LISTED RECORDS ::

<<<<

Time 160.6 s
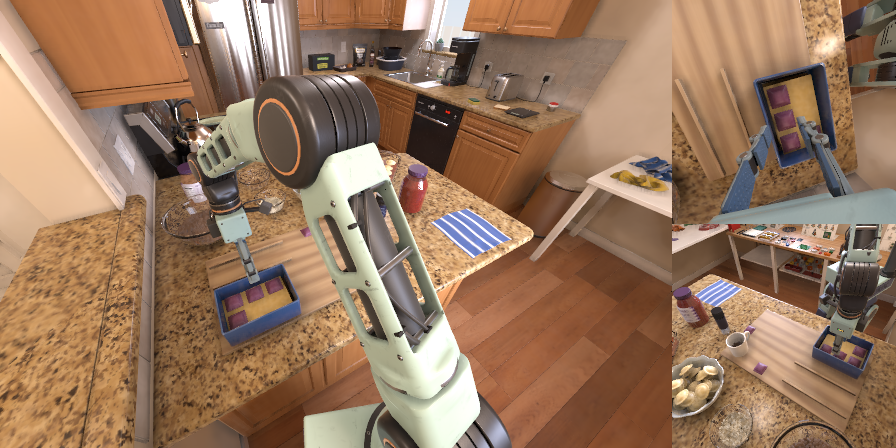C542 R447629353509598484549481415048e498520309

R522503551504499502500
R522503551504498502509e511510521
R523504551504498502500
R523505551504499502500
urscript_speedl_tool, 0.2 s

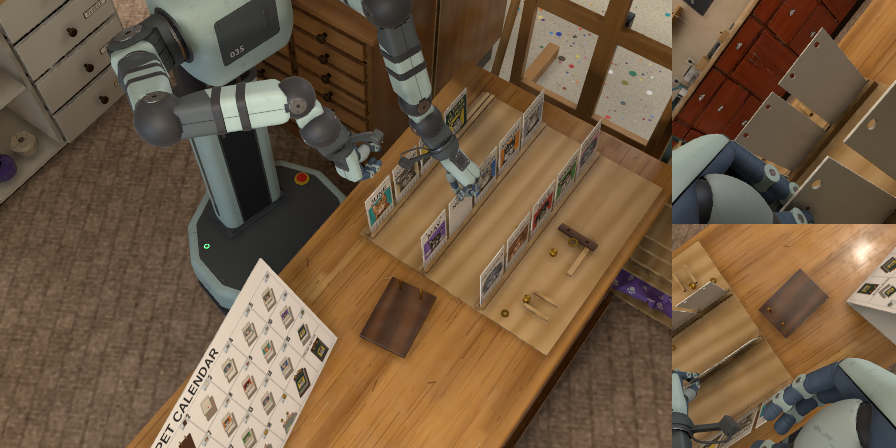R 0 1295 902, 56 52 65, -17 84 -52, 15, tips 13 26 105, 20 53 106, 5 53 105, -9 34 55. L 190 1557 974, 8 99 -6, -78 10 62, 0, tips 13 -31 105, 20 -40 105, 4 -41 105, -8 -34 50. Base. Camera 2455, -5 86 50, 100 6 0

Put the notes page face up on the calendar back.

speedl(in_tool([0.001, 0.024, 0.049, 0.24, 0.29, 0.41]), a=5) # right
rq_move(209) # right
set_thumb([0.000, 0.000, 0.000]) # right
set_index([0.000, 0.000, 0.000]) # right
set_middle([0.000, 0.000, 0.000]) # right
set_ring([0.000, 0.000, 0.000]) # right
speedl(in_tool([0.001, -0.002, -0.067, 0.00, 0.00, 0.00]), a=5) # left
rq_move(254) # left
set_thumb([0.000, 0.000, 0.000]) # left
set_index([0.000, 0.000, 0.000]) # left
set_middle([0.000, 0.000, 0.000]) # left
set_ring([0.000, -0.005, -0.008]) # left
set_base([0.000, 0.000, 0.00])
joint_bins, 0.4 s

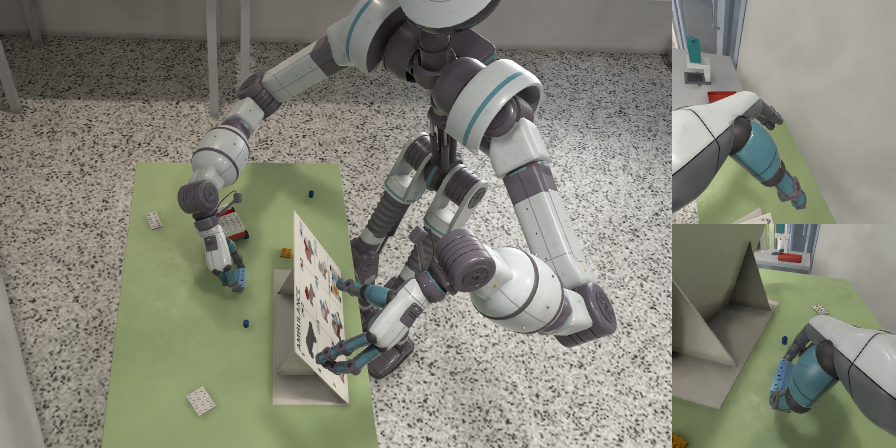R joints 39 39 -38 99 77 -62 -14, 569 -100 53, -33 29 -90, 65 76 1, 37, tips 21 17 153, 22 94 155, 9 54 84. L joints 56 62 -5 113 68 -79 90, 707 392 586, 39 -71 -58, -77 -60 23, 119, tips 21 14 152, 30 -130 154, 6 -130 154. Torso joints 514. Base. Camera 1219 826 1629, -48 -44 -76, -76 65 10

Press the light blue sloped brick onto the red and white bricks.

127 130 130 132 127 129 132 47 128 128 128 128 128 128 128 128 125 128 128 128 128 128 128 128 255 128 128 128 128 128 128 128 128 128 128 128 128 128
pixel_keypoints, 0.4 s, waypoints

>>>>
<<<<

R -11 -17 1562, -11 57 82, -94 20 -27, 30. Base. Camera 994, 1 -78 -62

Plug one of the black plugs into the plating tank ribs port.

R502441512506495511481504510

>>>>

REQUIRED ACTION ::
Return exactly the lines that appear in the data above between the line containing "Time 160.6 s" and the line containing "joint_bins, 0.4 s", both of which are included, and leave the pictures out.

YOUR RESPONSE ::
Time 160.6 s
C542 R447629353509598484549481415048e498520309

R522503551504499502500
R522503551504498502509e511510521
R523504551504498502500
R523505551504499502500
urscript_speedl_tool, 0.2 s

R 0 1295 902, 56 52 65, -17 84 -52, 15, tips 13 26 105, 20 53 106, 5 53 105, -9 34 55. L 190 1557 974, 8 99 -6, -78 10 62, 0, tips 13 -31 105, 20 -40 105, 4 -41 105, -8 -34 50. Base. Camera 2455, -5 86 50, 100 6 0

Put the notes page face up on the calendar back.

speedl(in_tool([0.001, 0.024, 0.049, 0.24, 0.29, 0.41]), a=5) # right
rq_move(209) # right
set_thumb([0.000, 0.000, 0.000]) # right
set_index([0.000, 0.000, 0.000]) # right
set_middle([0.000, 0.000, 0.000]) # right
set_ring([0.000, 0.000, 0.000]) # right
speedl(in_tool([0.001, -0.002, -0.067, 0.00, 0.00, 0.00]), a=5) # left
rq_move(254) # left
set_thumb([0.000, 0.000, 0.000]) # left
set_index([0.000, 0.000, 0.000]) # left
set_middle([0.000, 0.000, 0.000]) # left
set_ring([0.000, -0.005, -0.008]) # left
set_base([0.000, 0.000, 0.00])
joint_bins, 0.4 s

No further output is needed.